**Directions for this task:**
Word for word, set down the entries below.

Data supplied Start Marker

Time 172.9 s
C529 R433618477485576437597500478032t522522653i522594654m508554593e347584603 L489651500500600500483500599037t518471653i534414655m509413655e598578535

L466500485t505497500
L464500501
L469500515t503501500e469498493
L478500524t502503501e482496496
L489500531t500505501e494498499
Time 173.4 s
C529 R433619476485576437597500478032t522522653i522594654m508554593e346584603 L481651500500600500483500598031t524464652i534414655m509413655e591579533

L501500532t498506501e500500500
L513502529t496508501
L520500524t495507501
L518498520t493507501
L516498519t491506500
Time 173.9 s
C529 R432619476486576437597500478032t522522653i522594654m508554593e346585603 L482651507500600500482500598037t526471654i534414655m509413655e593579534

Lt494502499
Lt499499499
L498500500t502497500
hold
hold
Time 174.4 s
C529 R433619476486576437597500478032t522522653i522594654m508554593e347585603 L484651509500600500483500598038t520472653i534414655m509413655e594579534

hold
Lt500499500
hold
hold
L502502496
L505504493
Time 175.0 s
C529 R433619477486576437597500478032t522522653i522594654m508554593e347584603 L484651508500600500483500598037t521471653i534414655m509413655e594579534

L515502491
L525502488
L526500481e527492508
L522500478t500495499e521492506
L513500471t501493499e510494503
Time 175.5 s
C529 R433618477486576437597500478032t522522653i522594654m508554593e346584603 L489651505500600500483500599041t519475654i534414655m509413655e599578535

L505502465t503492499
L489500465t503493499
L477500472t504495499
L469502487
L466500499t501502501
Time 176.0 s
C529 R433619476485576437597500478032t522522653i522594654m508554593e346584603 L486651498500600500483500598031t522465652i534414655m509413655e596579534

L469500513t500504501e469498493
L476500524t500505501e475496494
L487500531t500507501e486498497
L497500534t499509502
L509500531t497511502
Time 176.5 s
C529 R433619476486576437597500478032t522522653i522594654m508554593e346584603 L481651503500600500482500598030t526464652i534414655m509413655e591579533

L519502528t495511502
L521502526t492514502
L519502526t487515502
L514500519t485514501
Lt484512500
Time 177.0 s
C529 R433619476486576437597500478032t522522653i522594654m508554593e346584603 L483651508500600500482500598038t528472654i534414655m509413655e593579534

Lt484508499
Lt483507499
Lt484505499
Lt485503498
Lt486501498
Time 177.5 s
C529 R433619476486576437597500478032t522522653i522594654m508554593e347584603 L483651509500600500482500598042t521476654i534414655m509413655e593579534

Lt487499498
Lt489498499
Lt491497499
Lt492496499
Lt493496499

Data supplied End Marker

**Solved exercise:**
Time 172.9 s
C529 R433618477485576437597500478032t522522653i522594654m508554593e347584603 L489651500500600500483500599037t518471653i534414655m509413655e598578535

L466500485t505497500
L464500501
L469500515t503501500e469498493
L478500524t502503501e482496496
L489500531t500505501e494498499
Time 173.4 s
C529 R433619476485576437597500478032t522522653i522594654m508554593e346584603 L481651500500600500483500598031t524464652i534414655m509413655e591579533

L501500532t498506501e500500500
L513502529t496508501
L520500524t495507501
L518498520t493507501
L516498519t491506500
Time 173.9 s
C529 R432619476486576437597500478032t522522653i522594654m508554593e346585603 L482651507500600500482500598037t526471654i534414655m509413655e593579534

Lt494502499
Lt499499499
L498500500t502497500
hold
hold
Time 174.4 s
C529 R433619476486576437597500478032t522522653i522594654m508554593e347585603 L484651509500600500483500598038t520472653i534414655m509413655e594579534

hold
Lt500499500
hold
hold
L502502496
L505504493
Time 175.0 s
C529 R433619477486576437597500478032t522522653i522594654m508554593e347584603 L484651508500600500483500598037t521471653i534414655m509413655e594579534

L515502491
L525502488
L526500481e527492508
L522500478t500495499e521492506
L513500471t501493499e510494503
Time 175.5 s
C529 R433618477486576437597500478032t522522653i522594654m508554593e346584603 L489651505500600500483500599041t519475654i534414655m509413655e599578535

L505502465t503492499
L489500465t503493499
L477500472t504495499
L469502487
L466500499t501502501
Time 176.0 s
C529 R433619476485576437597500478032t522522653i522594654m508554593e346584603 L486651498500600500483500598031t522465652i534414655m509413655e596579534

L469500513t500504501e469498493
L476500524t500505501e475496494
L487500531t500507501e486498497
L497500534t499509502
L509500531t497511502
Time 176.5 s
C529 R433619476486576437597500478032t522522653i522594654m508554593e346584603 L481651503500600500482500598030t526464652i534414655m509413655e591579533

L519502528t495511502
L521502526t492514502
L519502526t487515502
L514500519t485514501
Lt484512500
Time 177.0 s
C529 R433619476486576437597500478032t522522653i522594654m508554593e346584603 L483651508500600500482500598038t528472654i534414655m509413655e593579534

Lt484508499
Lt483507499
Lt484505499
Lt485503498
Lt486501498
Time 177.5 s
C529 R433619476486576437597500478032t522522653i522594654m508554593e347584603 L483651509500600500482500598042t521476654i534414655m509413655e593579534

Lt487499498
Lt489498499
Lt491497499
Lt492496499
Lt493496499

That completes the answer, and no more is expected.